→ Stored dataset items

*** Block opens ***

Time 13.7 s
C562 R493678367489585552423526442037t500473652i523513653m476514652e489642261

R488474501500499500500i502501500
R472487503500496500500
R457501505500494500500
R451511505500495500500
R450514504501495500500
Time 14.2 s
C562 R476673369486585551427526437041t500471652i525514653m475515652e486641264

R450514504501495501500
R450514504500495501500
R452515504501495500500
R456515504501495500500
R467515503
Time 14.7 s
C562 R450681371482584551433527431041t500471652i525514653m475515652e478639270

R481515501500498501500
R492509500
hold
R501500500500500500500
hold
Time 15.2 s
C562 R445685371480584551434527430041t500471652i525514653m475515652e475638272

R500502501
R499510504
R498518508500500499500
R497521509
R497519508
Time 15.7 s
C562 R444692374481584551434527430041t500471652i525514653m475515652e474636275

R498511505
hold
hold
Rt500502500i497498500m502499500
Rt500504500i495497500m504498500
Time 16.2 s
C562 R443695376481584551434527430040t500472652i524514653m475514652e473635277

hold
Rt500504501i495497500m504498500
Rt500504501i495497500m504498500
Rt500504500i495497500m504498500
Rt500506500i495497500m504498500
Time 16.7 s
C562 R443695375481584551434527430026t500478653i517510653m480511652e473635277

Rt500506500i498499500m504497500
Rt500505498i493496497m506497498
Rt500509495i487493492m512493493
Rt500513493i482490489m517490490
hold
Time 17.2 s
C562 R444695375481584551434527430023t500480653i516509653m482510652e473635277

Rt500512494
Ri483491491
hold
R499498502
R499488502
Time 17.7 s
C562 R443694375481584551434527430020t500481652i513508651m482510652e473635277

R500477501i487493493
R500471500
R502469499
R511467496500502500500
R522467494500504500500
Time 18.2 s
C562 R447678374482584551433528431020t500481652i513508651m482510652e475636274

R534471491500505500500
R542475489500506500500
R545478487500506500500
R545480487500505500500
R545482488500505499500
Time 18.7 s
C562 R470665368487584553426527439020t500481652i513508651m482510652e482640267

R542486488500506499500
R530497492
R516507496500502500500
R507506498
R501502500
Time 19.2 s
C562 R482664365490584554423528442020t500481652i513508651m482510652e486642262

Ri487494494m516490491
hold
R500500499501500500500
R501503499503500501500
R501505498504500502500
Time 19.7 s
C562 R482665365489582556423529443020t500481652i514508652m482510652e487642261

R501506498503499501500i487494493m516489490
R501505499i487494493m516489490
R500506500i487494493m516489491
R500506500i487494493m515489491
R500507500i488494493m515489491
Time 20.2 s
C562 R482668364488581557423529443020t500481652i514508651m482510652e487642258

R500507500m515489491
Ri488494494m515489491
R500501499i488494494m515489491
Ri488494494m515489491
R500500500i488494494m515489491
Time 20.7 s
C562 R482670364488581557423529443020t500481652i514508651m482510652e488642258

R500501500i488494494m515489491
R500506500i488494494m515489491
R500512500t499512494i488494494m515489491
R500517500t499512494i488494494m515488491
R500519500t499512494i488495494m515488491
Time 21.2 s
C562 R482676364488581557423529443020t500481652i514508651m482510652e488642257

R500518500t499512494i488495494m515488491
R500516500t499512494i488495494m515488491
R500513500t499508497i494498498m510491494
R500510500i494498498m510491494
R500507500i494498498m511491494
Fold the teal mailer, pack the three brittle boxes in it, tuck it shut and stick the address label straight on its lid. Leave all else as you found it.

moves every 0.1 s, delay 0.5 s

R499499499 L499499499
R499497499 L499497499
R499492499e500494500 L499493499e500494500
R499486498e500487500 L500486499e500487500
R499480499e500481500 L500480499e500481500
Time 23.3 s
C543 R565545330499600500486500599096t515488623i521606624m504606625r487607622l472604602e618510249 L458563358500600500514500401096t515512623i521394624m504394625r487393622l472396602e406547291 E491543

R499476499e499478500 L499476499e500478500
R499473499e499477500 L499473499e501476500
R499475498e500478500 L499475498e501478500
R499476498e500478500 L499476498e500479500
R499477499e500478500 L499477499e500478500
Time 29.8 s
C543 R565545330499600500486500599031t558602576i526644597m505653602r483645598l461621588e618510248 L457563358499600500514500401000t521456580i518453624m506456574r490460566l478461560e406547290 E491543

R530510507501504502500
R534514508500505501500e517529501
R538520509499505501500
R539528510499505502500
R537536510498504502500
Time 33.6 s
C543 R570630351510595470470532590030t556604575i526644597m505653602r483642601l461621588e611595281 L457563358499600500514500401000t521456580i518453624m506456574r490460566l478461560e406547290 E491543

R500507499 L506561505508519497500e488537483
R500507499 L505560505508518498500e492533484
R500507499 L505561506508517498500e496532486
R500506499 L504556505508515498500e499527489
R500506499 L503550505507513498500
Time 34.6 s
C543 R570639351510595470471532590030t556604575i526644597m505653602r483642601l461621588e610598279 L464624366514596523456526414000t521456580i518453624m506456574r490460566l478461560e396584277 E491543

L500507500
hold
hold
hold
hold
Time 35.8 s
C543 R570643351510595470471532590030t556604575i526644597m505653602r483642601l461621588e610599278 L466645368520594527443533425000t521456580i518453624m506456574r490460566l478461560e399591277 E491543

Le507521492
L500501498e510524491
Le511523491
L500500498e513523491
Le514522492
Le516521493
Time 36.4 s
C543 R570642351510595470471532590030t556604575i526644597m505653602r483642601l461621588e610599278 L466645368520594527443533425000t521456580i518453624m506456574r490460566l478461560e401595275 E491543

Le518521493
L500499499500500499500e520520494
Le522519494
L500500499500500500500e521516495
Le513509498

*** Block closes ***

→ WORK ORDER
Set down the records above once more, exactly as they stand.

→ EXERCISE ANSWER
Time 13.7 s
C562 R493678367489585552423526442037t500473652i523513653m476514652e489642261

R488474501500499500500i502501500
R472487503500496500500
R457501505500494500500
R451511505500495500500
R450514504501495500500
Time 14.2 s
C562 R476673369486585551427526437041t500471652i525514653m475515652e486641264

R450514504501495501500
R450514504500495501500
R452515504501495500500
R456515504501495500500
R467515503
Time 14.7 s
C562 R450681371482584551433527431041t500471652i525514653m475515652e478639270

R481515501500498501500
R492509500
hold
R501500500500500500500
hold
Time 15.2 s
C562 R445685371480584551434527430041t500471652i525514653m475515652e475638272

R500502501
R499510504
R498518508500500499500
R497521509
R497519508
Time 15.7 s
C562 R444692374481584551434527430041t500471652i525514653m475515652e474636275

R498511505
hold
hold
Rt500502500i497498500m502499500
Rt500504500i495497500m504498500
Time 16.2 s
C562 R443695376481584551434527430040t500472652i524514653m475514652e473635277

hold
Rt500504501i495497500m504498500
Rt500504501i495497500m504498500
Rt500504500i495497500m504498500
Rt500506500i495497500m504498500
Time 16.7 s
C562 R443695375481584551434527430026t500478653i517510653m480511652e473635277

Rt500506500i498499500m504497500
Rt500505498i493496497m506497498
Rt500509495i487493492m512493493
Rt500513493i482490489m517490490
hold
Time 17.2 s
C562 R444695375481584551434527430023t500480653i516509653m482510652e473635277

Rt500512494
Ri483491491
hold
R499498502
R499488502
Time 17.7 s
C562 R443694375481584551434527430020t500481652i513508651m482510652e473635277

R500477501i487493493
R500471500
R502469499
R511467496500502500500
R522467494500504500500
Time 18.2 s
C562 R447678374482584551433528431020t500481652i513508651m482510652e475636274

R534471491500505500500
R542475489500506500500
R545478487500506500500
R545480487500505500500
R545482488500505499500
Time 18.7 s
C562 R470665368487584553426527439020t500481652i513508651m482510652e482640267

R542486488500506499500
R530497492
R516507496500502500500
R507506498
R501502500
Time 19.2 s
C562 R482664365490584554423528442020t500481652i513508651m482510652e486642262

Ri487494494m516490491
hold
R500500499501500500500
R501503499503500501500
R501505498504500502500
Time 19.7 s
C562 R482665365489582556423529443020t500481652i514508652m482510652e487642261

R501506498503499501500i487494493m516489490
R501505499i487494493m516489490
R500506500i487494493m516489491
R500506500i487494493m515489491
R500507500i488494493m515489491
Time 20.2 s
C562 R482668364488581557423529443020t500481652i514508651m482510652e487642258

R500507500m515489491
Ri488494494m515489491
R500501499i488494494m515489491
Ri488494494m515489491
R500500500i488494494m515489491
Time 20.7 s
C562 R482670364488581557423529443020t500481652i514508651m482510652e488642258

R500501500i488494494m515489491
R500506500i488494494m515489491
R500512500t499512494i488494494m515489491
R500517500t499512494i488494494m515488491
R500519500t499512494i488495494m515488491
Time 21.2 s
C562 R482676364488581557423529443020t500481652i514508651m482510652e488642257

R500518500t499512494i488495494m515488491
R500516500t499512494i488495494m515488491
R500513500t499508497i494498498m510491494
R500510500i494498498m510491494
R500507500i494498498m511491494
Fold the teal mailer, pack the three brittle boxes in it, tuck it shut and stick the address label straight on its lid. Leave all else as you found it.

moves every 0.1 s, delay 0.5 s

R499499499 L499499499
R499497499 L499497499
R499492499e500494500 L499493499e500494500
R499486498e500487500 L500486499e500487500
R499480499e500481500 L500480499e500481500
Time 23.3 s
C543 R565545330499600500486500599096t515488623i521606624m504606625r487607622l472604602e618510249 L458563358500600500514500401096t515512623i521394624m504394625r487393622l472396602e406547291 E491543

R499476499e499478500 L499476499e500478500
R499473499e499477500 L499473499e501476500
R499475498e500478500 L499475498e501478500
R499476498e500478500 L499476498e500479500
R499477499e500478500 L499477499e500478500
Time 29.8 s
C543 R565545330499600500486500599031t558602576i526644597m505653602r483645598l461621588e618510248 L457563358499600500514500401000t521456580i518453624m506456574r490460566l478461560e406547290 E491543

R530510507501504502500
R534514508500505501500e517529501
R538520509499505501500
R539528510499505502500
R537536510498504502500
Time 33.6 s
C543 R570630351510595470470532590030t556604575i526644597m505653602r483642601l461621588e611595281 L457563358499600500514500401000t521456580i518453624m506456574r490460566l478461560e406547290 E491543

R500507499 L506561505508519497500e488537483
R500507499 L505560505508518498500e492533484
R500507499 L505561506508517498500e496532486
R500506499 L504556505508515498500e499527489
R500506499 L503550505507513498500
Time 34.6 s
C543 R570639351510595470471532590030t556604575i526644597m505653602r483642601l461621588e610598279 L464624366514596523456526414000t521456580i518453624m506456574r490460566l478461560e396584277 E491543

L500507500
hold
hold
hold
hold
Time 35.8 s
C543 R570643351510595470471532590030t556604575i526644597m505653602r483642601l461621588e610599278 L466645368520594527443533425000t521456580i518453624m506456574r490460566l478461560e399591277 E491543

Le507521492
L500501498e510524491
Le511523491
L500500498e513523491
Le514522492
Le516521493
Time 36.4 s
C543 R570642351510595470471532590030t556604575i526644597m505653602r483642601l461621588e610599278 L466645368520594527443533425000t521456580i518453624m506456574r490460566l478461560e401595275 E491543

Le518521493
L500499499500500499500e520520494
Le522519494
L500500499500500500500e521516495
Le513509498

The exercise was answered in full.